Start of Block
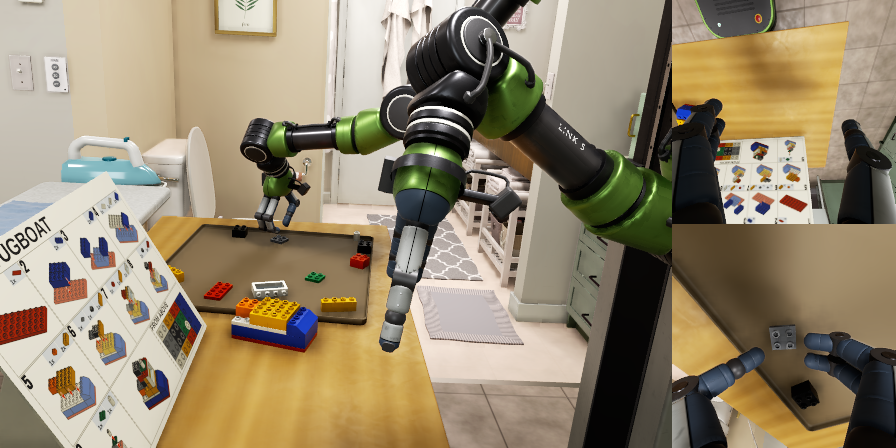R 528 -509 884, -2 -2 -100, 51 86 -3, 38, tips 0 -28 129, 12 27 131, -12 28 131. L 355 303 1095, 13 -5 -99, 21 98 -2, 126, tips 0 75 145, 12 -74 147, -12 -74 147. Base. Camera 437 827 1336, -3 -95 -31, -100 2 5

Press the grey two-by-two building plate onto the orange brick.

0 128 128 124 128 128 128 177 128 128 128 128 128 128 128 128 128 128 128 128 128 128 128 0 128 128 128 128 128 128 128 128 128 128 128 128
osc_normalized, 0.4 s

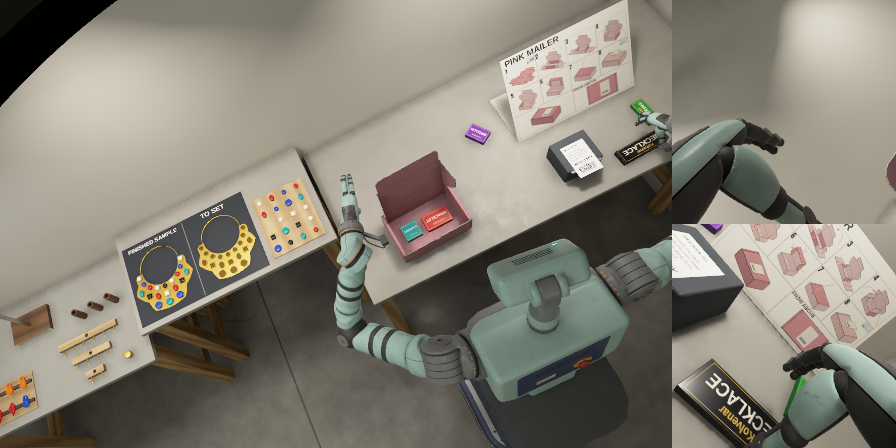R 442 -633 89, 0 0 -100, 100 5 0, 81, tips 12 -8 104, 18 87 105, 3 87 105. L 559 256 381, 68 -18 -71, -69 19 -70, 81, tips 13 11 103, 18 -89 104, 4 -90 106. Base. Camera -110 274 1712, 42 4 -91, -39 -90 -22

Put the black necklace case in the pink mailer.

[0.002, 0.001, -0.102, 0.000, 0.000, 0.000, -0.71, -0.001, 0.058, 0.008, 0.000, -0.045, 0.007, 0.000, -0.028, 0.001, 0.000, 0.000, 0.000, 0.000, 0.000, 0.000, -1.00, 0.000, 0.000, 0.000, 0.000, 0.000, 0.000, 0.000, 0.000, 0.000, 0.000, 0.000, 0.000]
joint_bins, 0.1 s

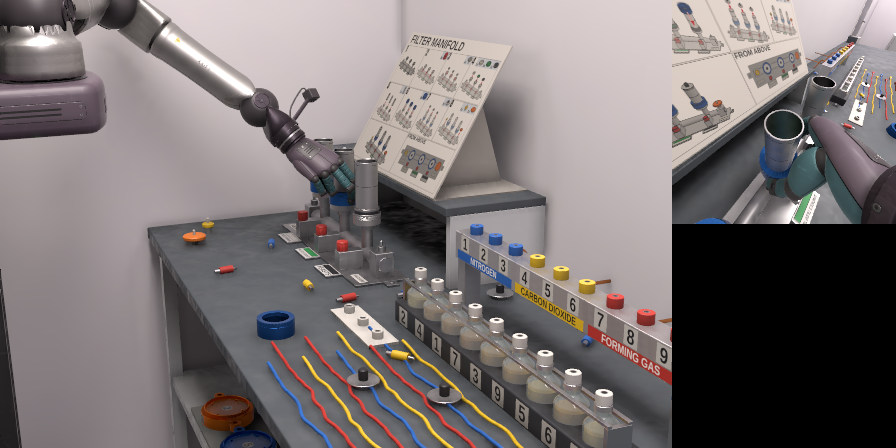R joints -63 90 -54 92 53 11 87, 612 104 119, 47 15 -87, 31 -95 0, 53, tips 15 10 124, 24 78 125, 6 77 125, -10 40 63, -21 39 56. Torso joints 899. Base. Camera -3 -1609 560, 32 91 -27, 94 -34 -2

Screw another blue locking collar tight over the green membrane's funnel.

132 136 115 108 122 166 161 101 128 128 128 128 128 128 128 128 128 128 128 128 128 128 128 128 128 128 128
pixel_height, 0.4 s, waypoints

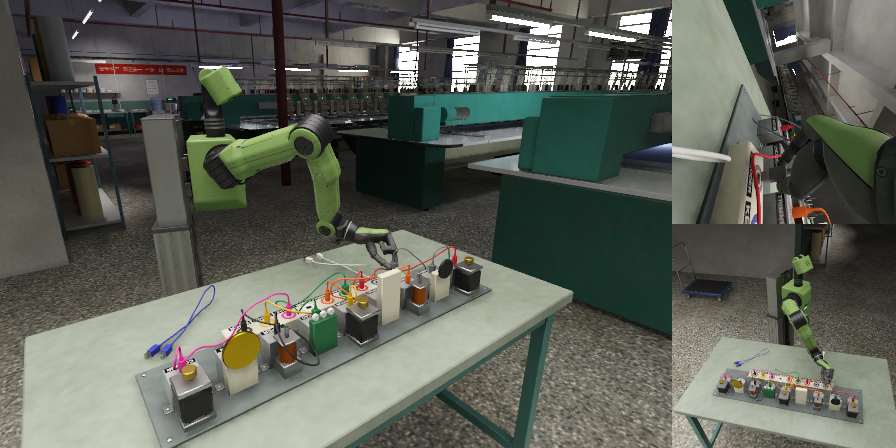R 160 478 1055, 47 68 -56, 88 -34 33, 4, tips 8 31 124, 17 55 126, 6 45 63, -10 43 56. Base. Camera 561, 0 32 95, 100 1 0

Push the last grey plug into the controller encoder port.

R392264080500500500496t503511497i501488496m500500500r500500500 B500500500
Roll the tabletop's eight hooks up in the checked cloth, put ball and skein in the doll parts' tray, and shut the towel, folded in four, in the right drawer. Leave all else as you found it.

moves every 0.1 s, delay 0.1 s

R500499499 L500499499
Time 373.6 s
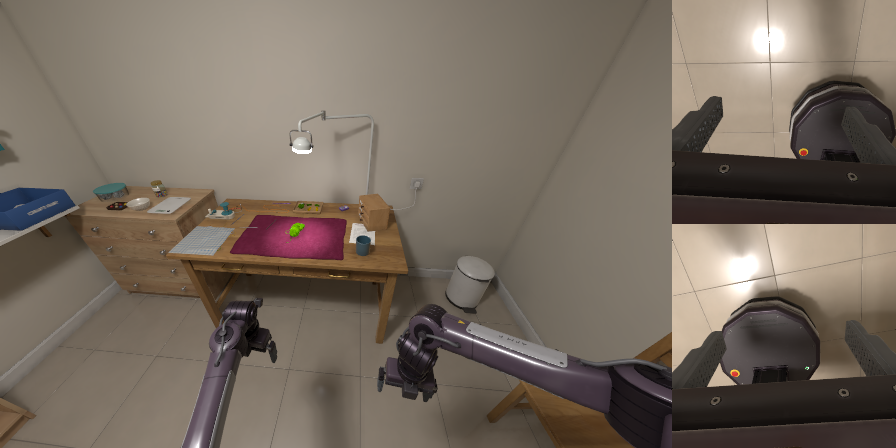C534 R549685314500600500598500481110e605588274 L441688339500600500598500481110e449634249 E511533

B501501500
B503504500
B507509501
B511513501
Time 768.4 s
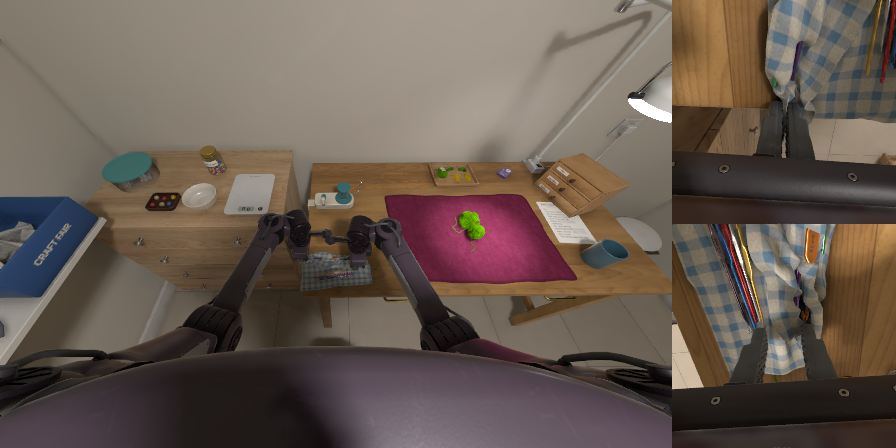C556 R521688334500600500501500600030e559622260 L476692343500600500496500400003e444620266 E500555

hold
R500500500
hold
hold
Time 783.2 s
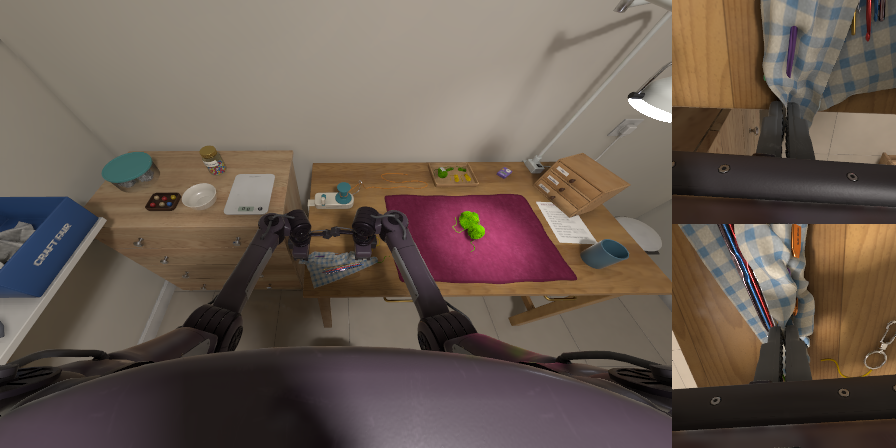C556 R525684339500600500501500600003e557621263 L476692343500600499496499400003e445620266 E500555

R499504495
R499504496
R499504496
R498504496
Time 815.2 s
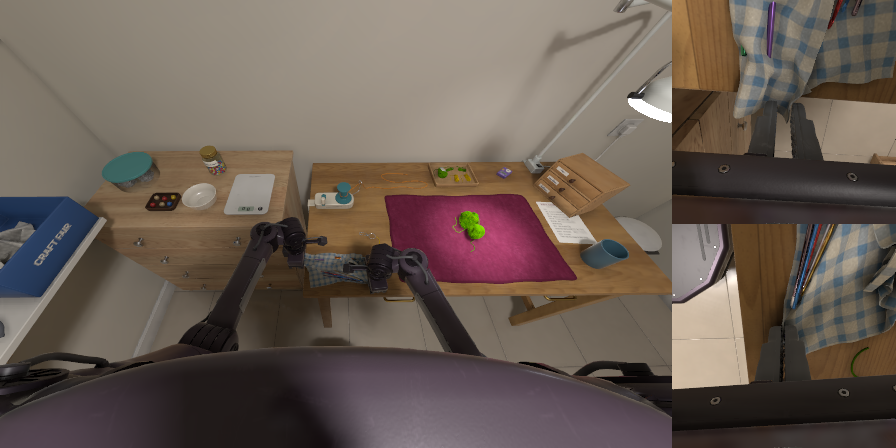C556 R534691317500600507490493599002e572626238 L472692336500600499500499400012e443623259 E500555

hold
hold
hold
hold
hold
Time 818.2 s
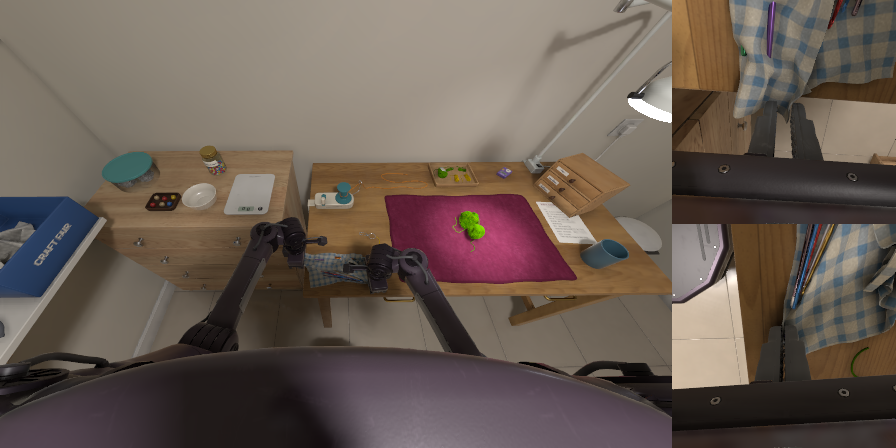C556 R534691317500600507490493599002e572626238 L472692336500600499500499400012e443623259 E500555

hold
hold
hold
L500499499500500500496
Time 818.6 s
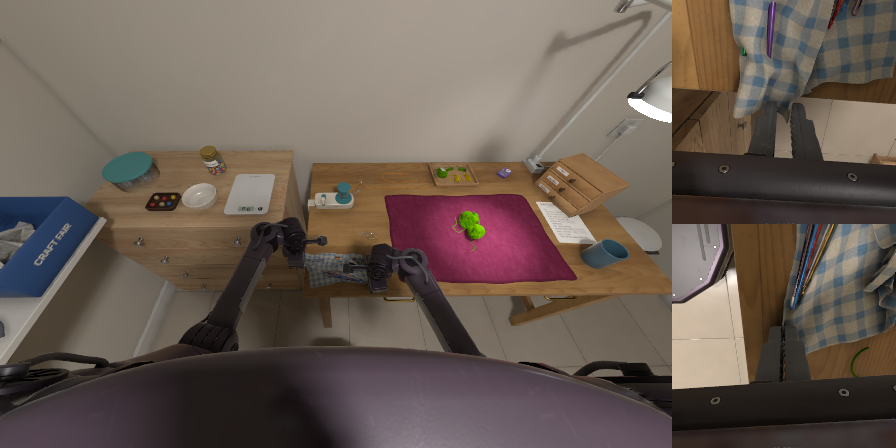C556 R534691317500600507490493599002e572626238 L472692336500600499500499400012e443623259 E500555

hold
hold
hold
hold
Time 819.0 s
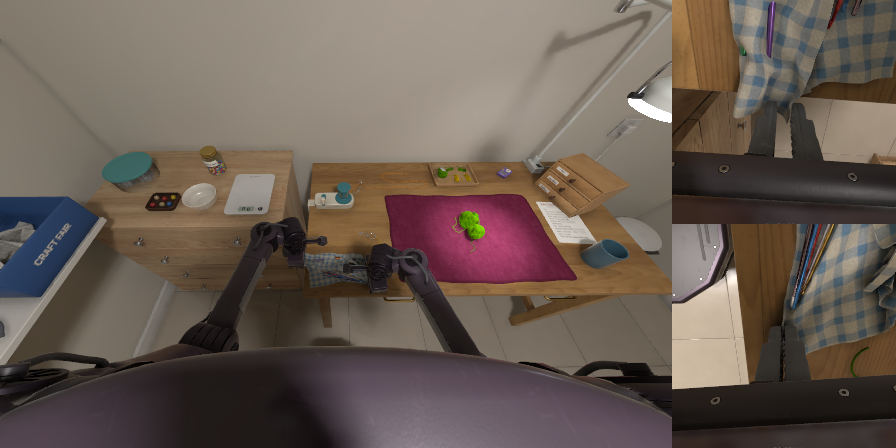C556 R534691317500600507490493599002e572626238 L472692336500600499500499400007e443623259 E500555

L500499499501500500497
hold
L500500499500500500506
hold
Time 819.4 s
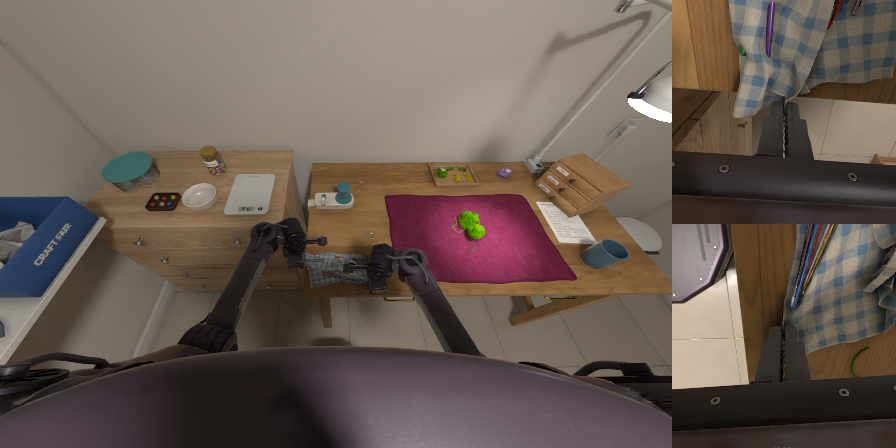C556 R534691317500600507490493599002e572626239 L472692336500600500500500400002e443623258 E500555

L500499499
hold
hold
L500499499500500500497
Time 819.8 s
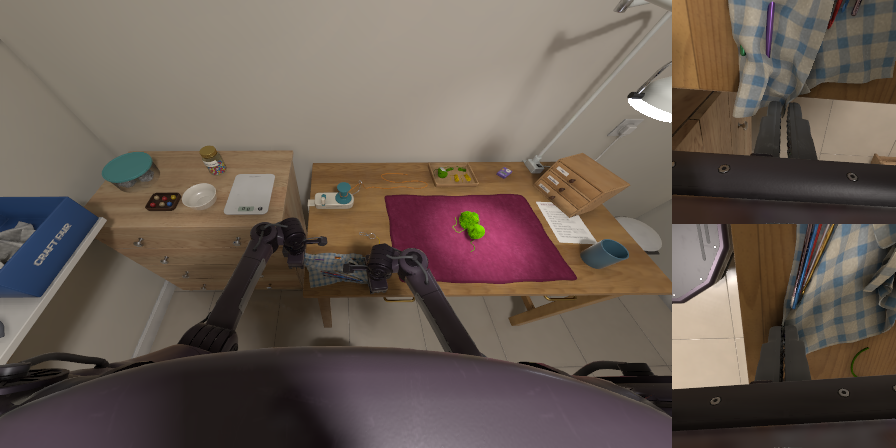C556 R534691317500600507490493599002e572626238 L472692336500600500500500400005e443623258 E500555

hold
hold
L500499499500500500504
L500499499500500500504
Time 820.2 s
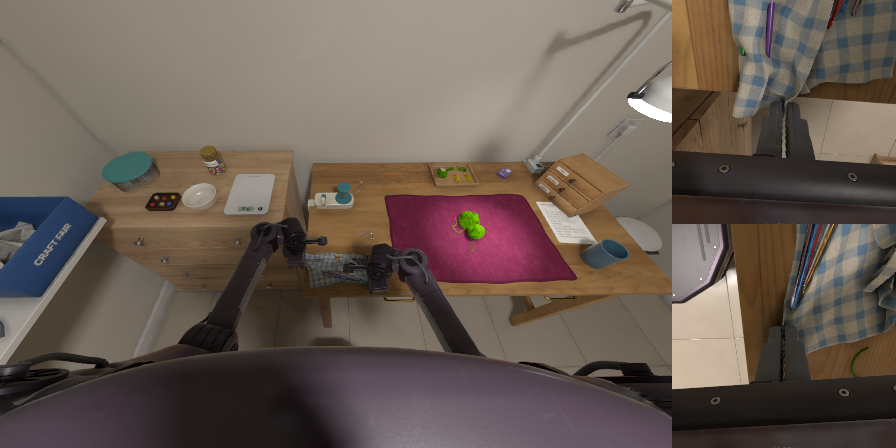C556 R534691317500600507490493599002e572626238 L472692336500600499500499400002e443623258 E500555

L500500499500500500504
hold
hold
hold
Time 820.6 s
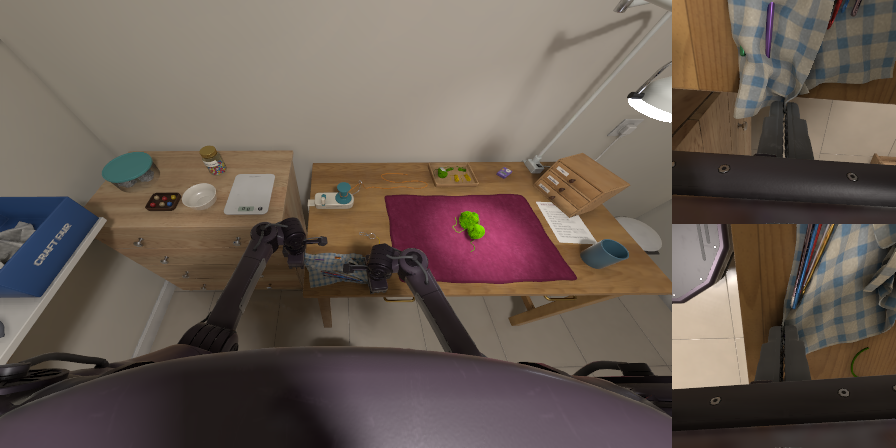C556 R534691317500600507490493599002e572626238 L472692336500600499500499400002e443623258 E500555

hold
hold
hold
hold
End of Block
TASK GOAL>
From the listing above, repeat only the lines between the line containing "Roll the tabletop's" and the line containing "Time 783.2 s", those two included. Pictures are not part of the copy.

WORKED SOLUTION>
Roll the tabletop's eight hooks up in the checked cloth, put ball and skein in the doll parts' tray, and shut the towel, folded in four, in the right drawer. Leave all else as you found it.

moves every 0.1 s, delay 0.1 s

R500499499 L500499499
Time 373.6 s
C534 R549685314500600500598500481110e605588274 L441688339500600500598500481110e449634249 E511533

B501501500
B503504500
B507509501
B511513501
Time 768.4 s
C556 R521688334500600500501500600030e559622260 L476692343500600500496500400003e444620266 E500555

hold
R500500500
hold
hold
Time 783.2 s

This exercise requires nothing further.